GrandParentTable <– ParentTable <– ChildTable
                                                               \-<–ChildTable2

It worked! At this point, I think that this is good enough, and in fact, maybe even good enough to publish it on my blog and website. So I sat down quite a few nights ago and said, let’s make sure this is bulletproof enough to publish (very little software is bug free, but you need to get better than I had at that point.) At this point I had unit tested the code, and felt relatively good enough about it. 

But I knew I hadn’t tried the tool on the breadth of cases that I needed to put this out as a utility for any case other than this one database. So that night, and several after, I decided to try using the tool on WideWorldImporters to see what I missed. Oh, my, so many things wrong. Temporal Tables can’t be truncated. Neither can In-Memory OLTP tables. And you can’t delete from a Temporal Table’s archive table. After fixing simple issues like this, I realized that I hadn’t thought through the hierarchies of relationships in WideWorldImporters well enough and the ordering of tables to delete was very off. I realized that I would either need to do a lot more work to order the FKs, or use another utility that I built to drop the foreign keys, truncate or delete the data, then add back the constraints. And then test some more. (My next attempt involves the latter, since making tables able to be truncated is a win anyhow.)

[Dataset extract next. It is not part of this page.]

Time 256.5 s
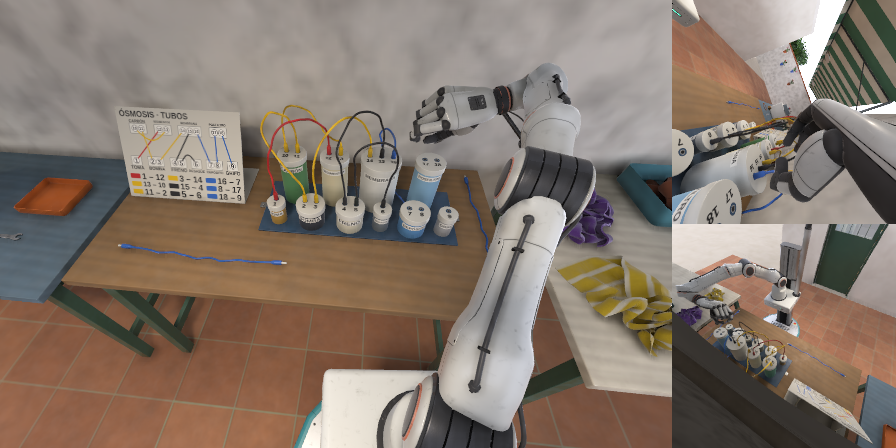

But the point of this blog is not  how I end up solving his problem, or if I ever get this published. The point is that because I am trying to achieve a tool that can be published, the work is going to be better for my usage at my day job. If I write a utility that does something useful, but don’t consider all of the things that can go wrong, the tool may eventually become a liability . But taking a bit of time to think about how your utilities may be used by anyone helps to future proof your software in your own organization, even if you never think about publishing it.

Honestly, you don’t even need to solve every problem that you run into. It is perfectly acceptable to check the tables you are planning to delete from and say: “This utility will not work on temporal tables.” Or, “This utility will only work on the following types of table objects, and your code includes type X. Type X is not supported.” Now, the tool is acceptable for other uses and anyone employing it is expected to make sure it works before using it in a production manner. It will be a bummer to the user that hits this limitation, but it won’t be some esoteric error that needs to be diagnosed. Some things may be parameters. For example, you can delete from a temporal table easily, which will write rows to the table’s archive. This may be desired, or you can include parameters like “should the tool clear the archive table also?” should be considered, and warnings added, or figure out how to delete the archive in the procedure. That sounds like more work for sure, but unless you are writing commercial, paid for utilities or general purpose code, if you don’t want to support temporal tables, it is your choice. 

Figuring out how to solve a problem, and looking for the ways it can fail is truly one of the things that has kept me writing code, blogs and doing presentations for the past 17 or so years. You can’t just know what you need to get a single task done. You need to think about the breadth of tasks so you can get things right, and be able to know about the entire problem set. No one, not even yourself, should have to use your code if it is written so naively that it only handles one problem while ignoring all of the others. At least thinking through and understanding the breadth of problems you may encounter (and then testing for them) will elevate your game and make you more valuable.